Don’t Do It: Googling Yourself
I know.
I know how it feels. You want to see yourself on the search result page. You want to see your ad. You want to see your brand. And you probably want to check up on whether what your agency is telling you is true, or that what you’re paying for is working.
The good news is: you’re not alone. This is how everyone feels. However, you shouldn’t google your own business. If you do, what you will see will not be an indicator of anything other than Google’s extremely curated experience it builds, just for you, in that instant.
But wait, you say. I will search in incognito mode! That will show me search results that don’t know me, and are completed in a vacuum, and they will be an exact representation of how my ad campaign or organic content campaign is working!
This is also wrong, because Google will still create an incredibly tailored experience based on what device you’re searching on, where you happen to be conducting the search from in that very second, what time of day it is, and (literally) millions of other factors. The truth is, it is impossible to simulate a search experience that is remotely representative of the average search experience of your potential audience,
because you don’t actually want to buy something from yourself,
and did not arrive at the instance of searching for your own business in a way that is representative of how an actual potential customer would.
So, we have established that it isn’t possible for you to learn anything useful from googling your own business. That should be reason enough for you to not do it. Cool.
Or, actually, one more thing: it is bad enough that you won’t learn anything real or useful from googling your own business, but you will actually degrade your own brand’s organic search rankings and ad account performance.
It’s true! Google’s ranking software, RankBrain, before anything else, respects and amplifies relevance. It learns something new with every single search. So if you google your own stuff and don’t click on your links, you teach RankBrain that it showed you your business by mistake and that the results it showed you weren’t relevant. This will instruct RankBrain to make your business show up less for people like you, and at this time of day, and from your geography - and that goes for all of those factors separately AND in conjunction with each other.

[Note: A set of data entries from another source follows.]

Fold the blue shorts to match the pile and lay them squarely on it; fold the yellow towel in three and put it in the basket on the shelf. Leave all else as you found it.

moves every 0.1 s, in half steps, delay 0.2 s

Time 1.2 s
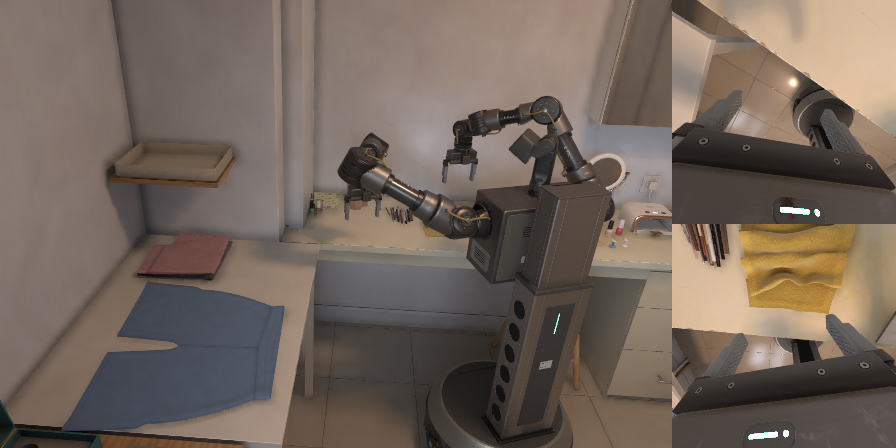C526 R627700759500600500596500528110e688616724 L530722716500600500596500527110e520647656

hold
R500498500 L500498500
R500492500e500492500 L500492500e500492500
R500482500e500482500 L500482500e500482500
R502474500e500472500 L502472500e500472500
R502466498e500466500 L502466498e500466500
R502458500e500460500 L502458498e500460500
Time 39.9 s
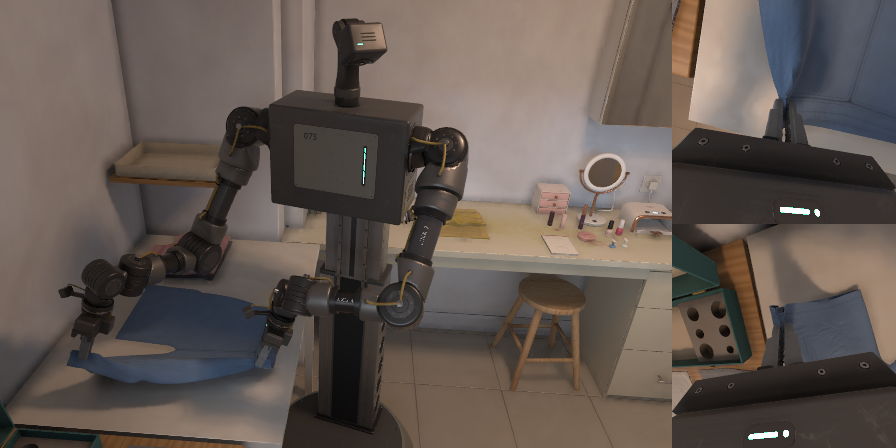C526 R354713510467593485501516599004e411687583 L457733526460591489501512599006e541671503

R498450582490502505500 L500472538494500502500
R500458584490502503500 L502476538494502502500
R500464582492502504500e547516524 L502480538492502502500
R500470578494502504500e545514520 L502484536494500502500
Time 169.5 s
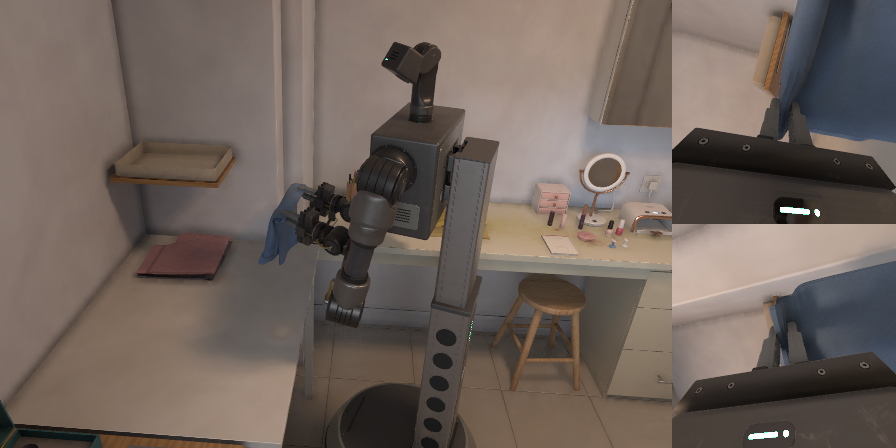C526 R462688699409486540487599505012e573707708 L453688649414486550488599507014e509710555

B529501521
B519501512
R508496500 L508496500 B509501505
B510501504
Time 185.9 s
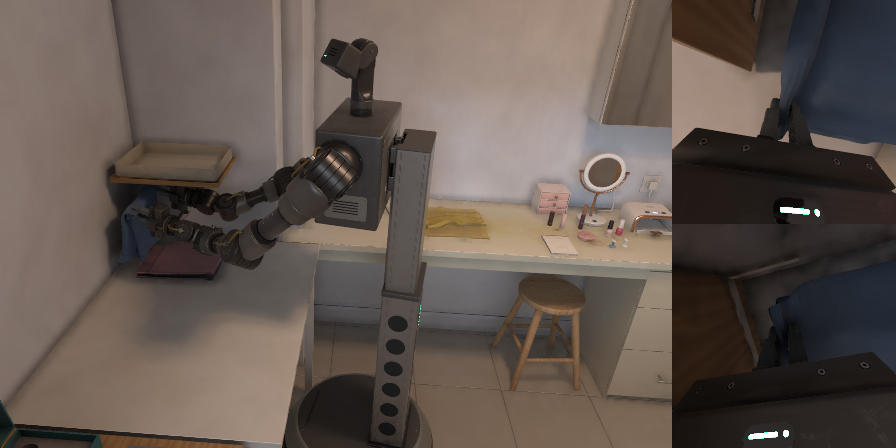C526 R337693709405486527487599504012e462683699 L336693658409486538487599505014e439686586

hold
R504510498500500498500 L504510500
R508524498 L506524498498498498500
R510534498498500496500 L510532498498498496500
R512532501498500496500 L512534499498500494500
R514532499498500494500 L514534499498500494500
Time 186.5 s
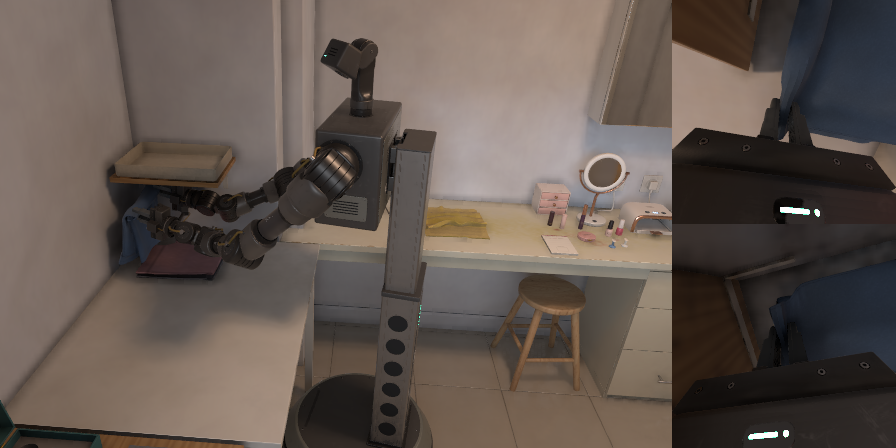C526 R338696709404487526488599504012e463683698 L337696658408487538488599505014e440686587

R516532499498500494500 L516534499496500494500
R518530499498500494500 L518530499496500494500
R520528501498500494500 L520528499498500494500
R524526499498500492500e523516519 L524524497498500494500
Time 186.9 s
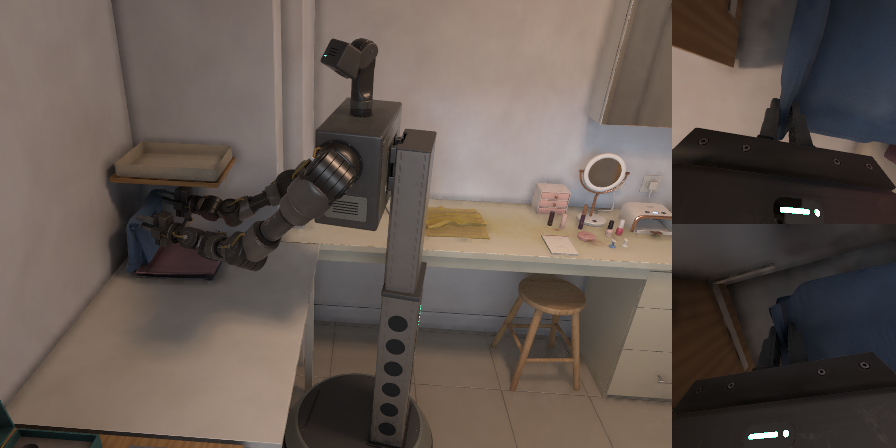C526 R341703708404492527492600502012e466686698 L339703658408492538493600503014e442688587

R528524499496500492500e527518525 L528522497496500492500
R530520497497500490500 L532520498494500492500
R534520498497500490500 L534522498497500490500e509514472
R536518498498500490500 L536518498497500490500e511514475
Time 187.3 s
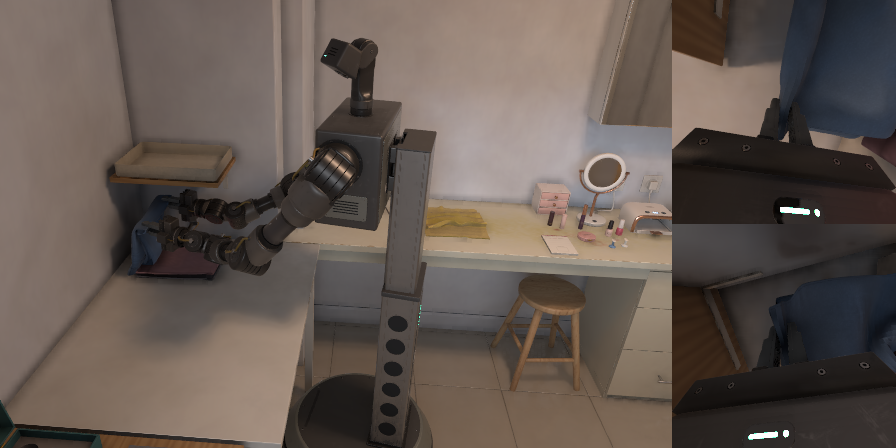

If you are actively running ads through the Google network, googling your own business can affect ad performance. When you do this, you are faced with 2 bad choices if your ad appears:
You can click the ad, proving relevance for the search but costing you money for that click and, by not following through to actually purchasing or completing the desired conversion, you dilute signals that machine learning software uses to find good paying customers for your business.
If you don’t click the ad, you are effectively signaling Google that the ad – YOUR ad – is not relevant for the search you made for YOUR business.
And while your Google Ads campaign might totally be working properly, your ad might not show up for you no matter how hard you try, again because of that whole “instantaneously generated search experience” thing. You may not be included in the targeting, or your ads might not trigger because they are limited by budget.
So, in short: don’t google yourself. Don’t do it. I know you want to, but absolutely nothing good can come of it.